Monday, July 18, 2011

Town rounds up a crowd for cowboy’s 80th birthday/Tom Hall's Last Roundup

Tom Hall’s 80th birthday celebration Sunday was inaccurately billed as an open house. It was actually much bigger — an open town. The crowd at Bruneau’s American Legion Hall filled 18 tables for eight. More people lined the walls, hovered around a mountain of food and told tales in the bar. By most estimates, the crowd exceeded 200. Bruneau’s population is about half of that. Tom Hall — rancher, farmer, historian, public servant, storyteller, Idaho character.
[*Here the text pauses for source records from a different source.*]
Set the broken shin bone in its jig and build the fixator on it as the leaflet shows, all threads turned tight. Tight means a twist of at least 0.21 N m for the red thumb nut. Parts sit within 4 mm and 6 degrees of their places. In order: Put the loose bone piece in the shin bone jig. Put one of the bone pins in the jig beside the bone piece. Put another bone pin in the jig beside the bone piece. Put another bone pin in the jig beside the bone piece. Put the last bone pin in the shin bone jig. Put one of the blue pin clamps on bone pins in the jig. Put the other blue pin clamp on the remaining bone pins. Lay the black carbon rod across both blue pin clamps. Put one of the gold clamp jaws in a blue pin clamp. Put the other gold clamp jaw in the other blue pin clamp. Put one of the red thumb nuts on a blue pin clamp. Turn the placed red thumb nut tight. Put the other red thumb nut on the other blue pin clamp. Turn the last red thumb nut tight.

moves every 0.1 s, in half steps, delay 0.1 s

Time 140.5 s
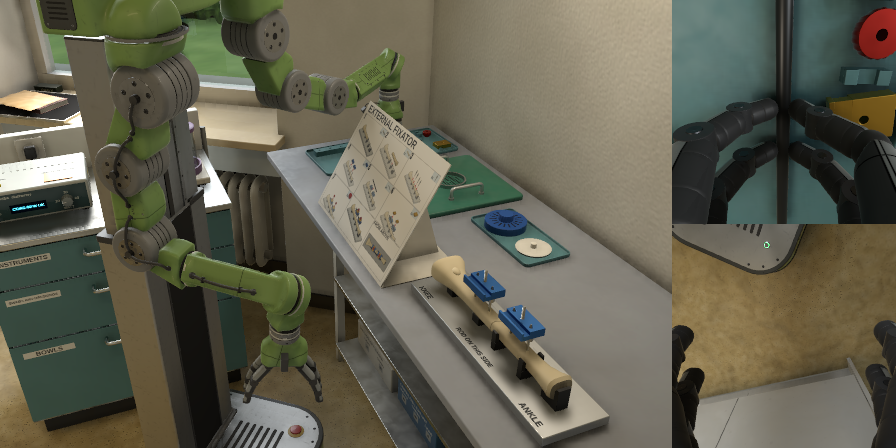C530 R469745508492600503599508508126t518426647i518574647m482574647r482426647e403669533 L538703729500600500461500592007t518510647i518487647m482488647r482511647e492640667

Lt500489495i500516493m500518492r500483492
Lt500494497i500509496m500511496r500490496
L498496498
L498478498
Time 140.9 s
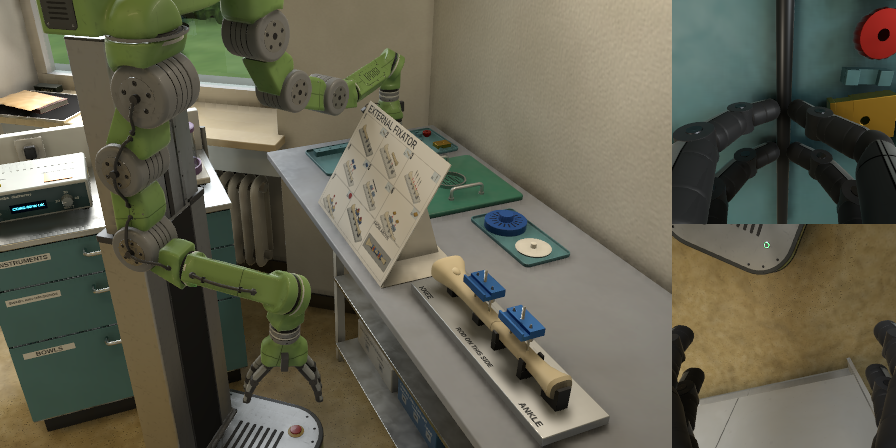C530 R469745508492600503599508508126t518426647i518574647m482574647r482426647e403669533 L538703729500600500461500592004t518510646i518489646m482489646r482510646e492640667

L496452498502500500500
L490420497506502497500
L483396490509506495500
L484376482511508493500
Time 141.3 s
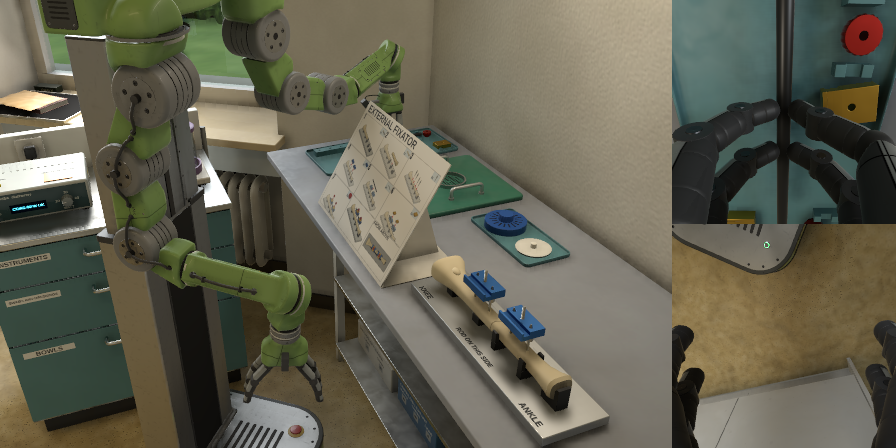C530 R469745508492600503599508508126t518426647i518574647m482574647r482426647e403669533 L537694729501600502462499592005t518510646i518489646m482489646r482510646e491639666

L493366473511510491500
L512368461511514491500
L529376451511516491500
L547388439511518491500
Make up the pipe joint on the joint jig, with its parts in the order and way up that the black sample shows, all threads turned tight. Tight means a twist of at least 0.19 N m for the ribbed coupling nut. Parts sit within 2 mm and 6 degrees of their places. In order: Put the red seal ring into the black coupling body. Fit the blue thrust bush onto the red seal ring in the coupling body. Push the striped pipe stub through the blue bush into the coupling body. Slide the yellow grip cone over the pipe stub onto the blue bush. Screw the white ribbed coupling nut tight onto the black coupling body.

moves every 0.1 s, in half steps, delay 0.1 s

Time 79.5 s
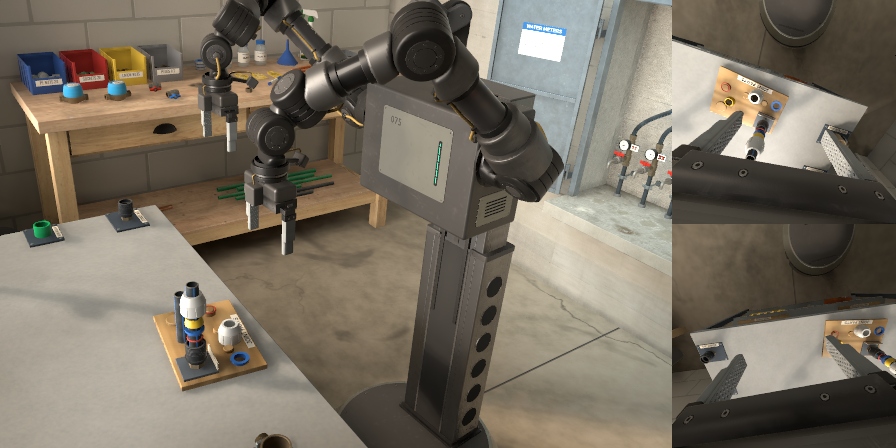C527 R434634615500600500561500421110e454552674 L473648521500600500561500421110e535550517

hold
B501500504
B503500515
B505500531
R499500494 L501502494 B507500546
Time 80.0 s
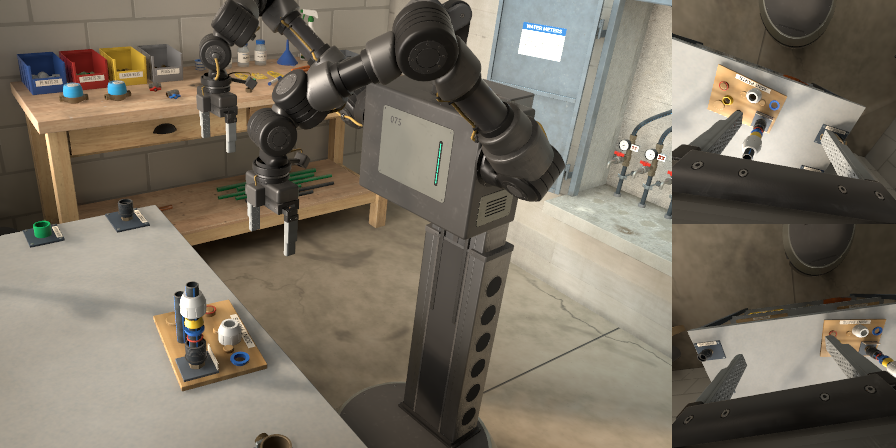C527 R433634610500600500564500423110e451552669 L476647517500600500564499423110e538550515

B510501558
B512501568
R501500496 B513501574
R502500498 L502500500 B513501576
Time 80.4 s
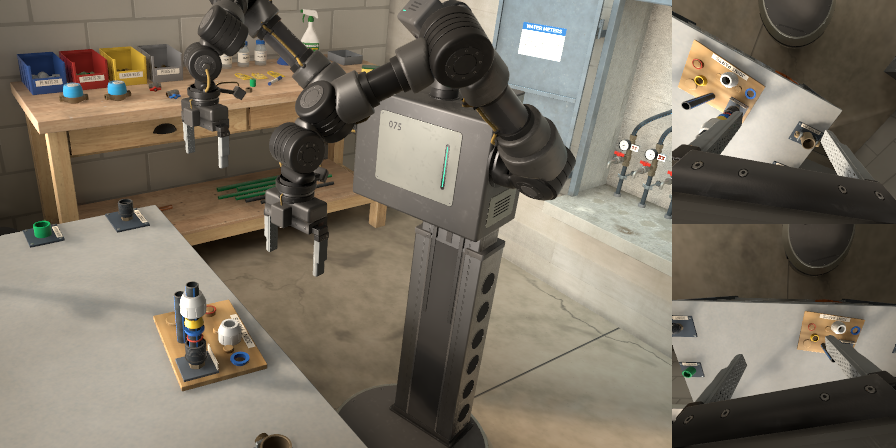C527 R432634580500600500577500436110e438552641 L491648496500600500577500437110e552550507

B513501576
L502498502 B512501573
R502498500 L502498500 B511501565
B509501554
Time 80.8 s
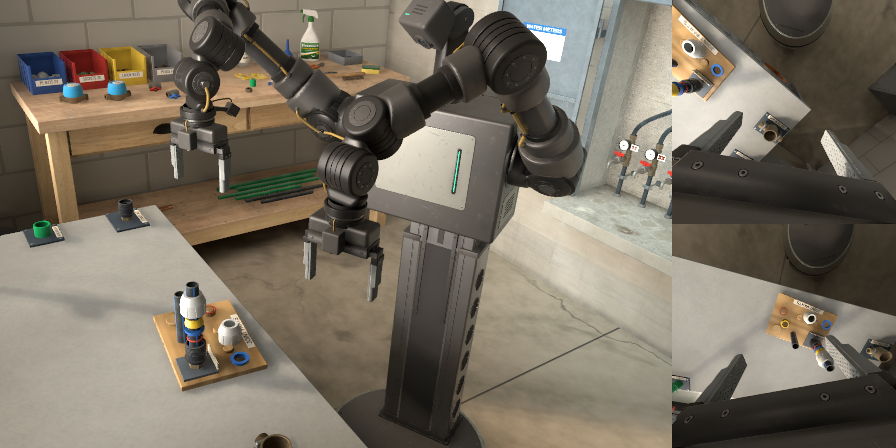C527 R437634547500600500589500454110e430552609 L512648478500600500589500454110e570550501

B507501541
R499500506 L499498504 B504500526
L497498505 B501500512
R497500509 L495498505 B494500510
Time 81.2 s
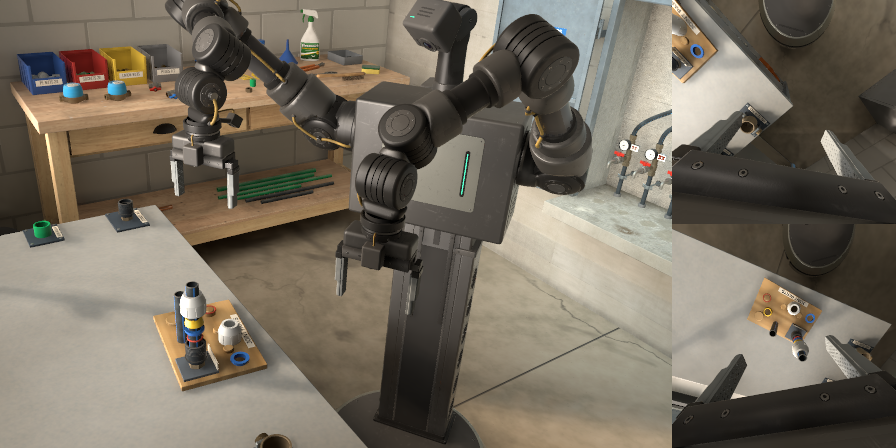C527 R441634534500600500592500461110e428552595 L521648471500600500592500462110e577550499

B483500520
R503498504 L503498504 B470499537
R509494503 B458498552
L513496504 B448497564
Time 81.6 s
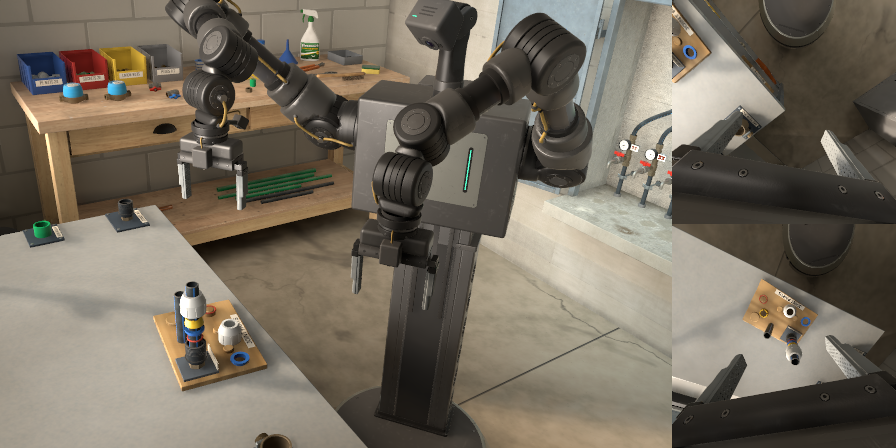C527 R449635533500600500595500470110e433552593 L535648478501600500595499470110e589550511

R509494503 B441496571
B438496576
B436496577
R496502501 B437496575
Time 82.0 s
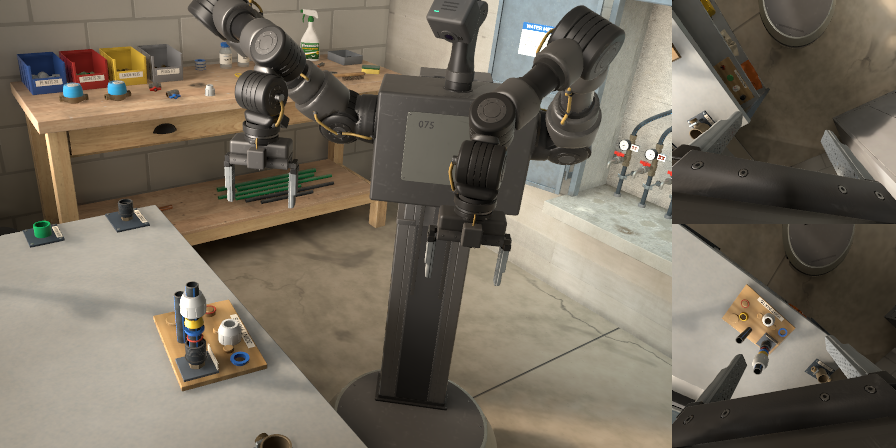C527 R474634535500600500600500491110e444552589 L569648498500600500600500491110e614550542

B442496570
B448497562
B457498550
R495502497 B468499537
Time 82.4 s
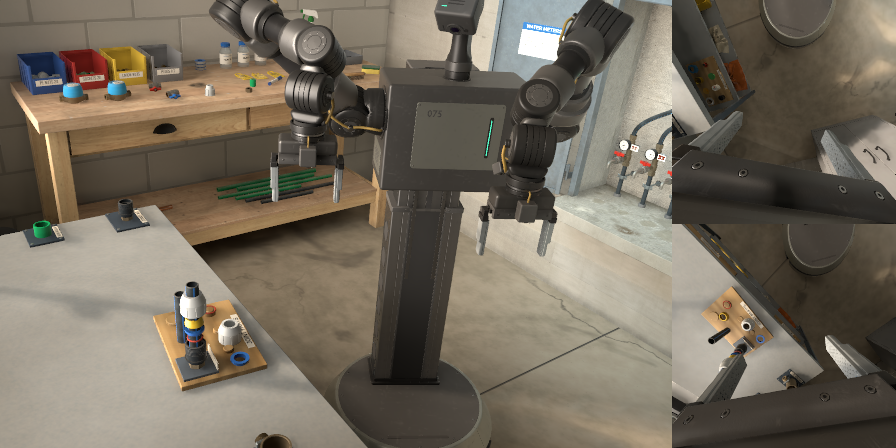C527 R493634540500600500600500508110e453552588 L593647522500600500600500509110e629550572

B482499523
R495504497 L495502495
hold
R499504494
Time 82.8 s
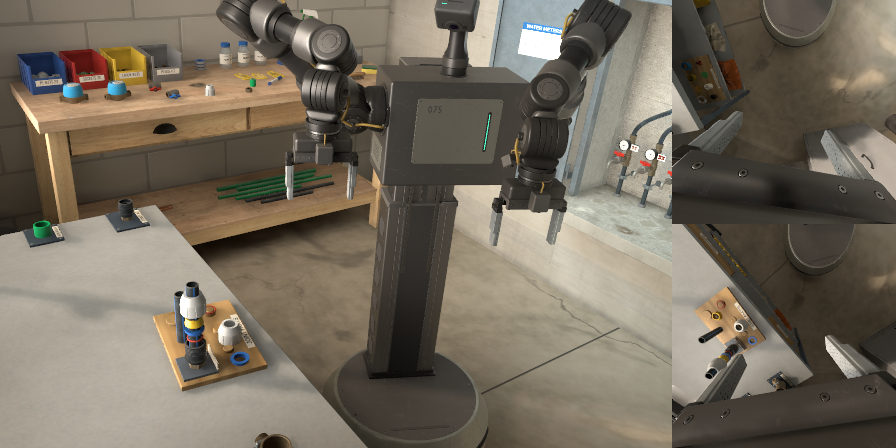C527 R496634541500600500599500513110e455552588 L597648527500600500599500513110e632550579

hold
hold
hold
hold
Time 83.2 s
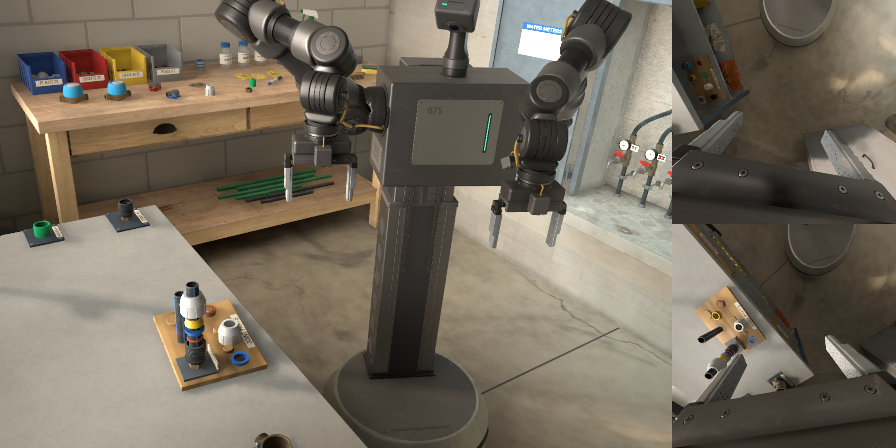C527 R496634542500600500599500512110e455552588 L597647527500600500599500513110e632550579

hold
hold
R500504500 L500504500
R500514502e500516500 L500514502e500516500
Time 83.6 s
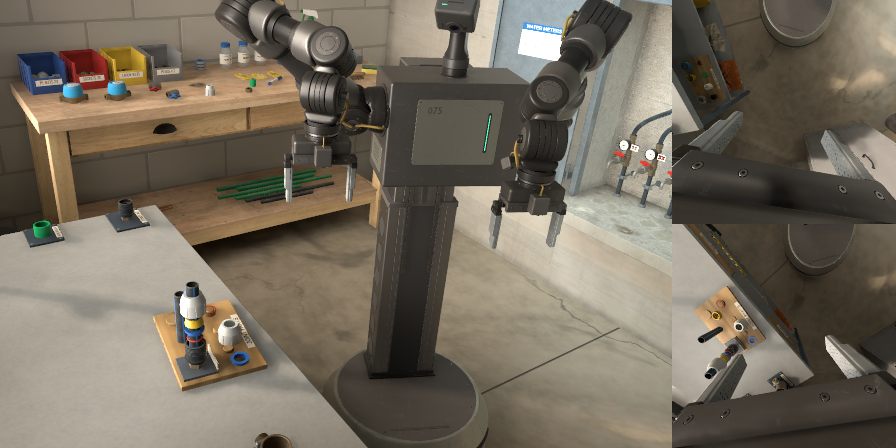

A cowboy’s cowboy. Many of those who came to wish him well Sunday were cowboys themselves. Real cowboys — third- and fourth-generation Idaho ranchers. There were more boots, scarves and saucer-size belt buckles than at a cowboy poetry reading. And everyone had a Tom Hall story. Jordan Valley rancher Mike Hanley gave thanks for the broken covered-wagon wheel that kept Hall’s family in Bruneau rather than continuing on the Oregon Trail to the Willamette Valley. But it was Grand View cowboy Dennis Jayo who told the quintessential Tom Hall tale. “We were having a drink in a bar when a woman asked Tom how long he’d been riding a horse, “ Jayo said. “Tom said his folks came out here from Missouri when his mother was still pregnant with him. Their mare was expecting a colt, and Tom and the colt were born the same night. His father was in a hurry, so he went on ahead and left Tom and his mother there. It took Tom three days to break that colt, and he’s been riding ever since.”...more (From 2003)

Tom Hall's Last Round-Up

Tom Hall, a well-known Bruneau-area rancher passed away recently. I was saddened when I heard the news but grateful that I was able to spend an afternoon with this bona fide cowboy last summer. The tall man in jeans and cowboy hat stood on the tree-shaded, well-groomed lawn in front of his tidy home near Bruneau. “Welcome to the Hall Ranch," Hall said, eyes taking in the small group from the Owyhee County Historical Society who were gathered around. “I’m Tom Hall. This is the Hall Ranch. We’re kinda proud of it. We really are. The ranch has been in the family since 1917. We’re proud of that, my wife and I." After a pause, he added, "Nobody will have the love for this place that we do. I get a tear in my eye every time I look at it because I think how beautiful it is.” That was my introduction to a man who lived in the same house he was born in 88 years ago...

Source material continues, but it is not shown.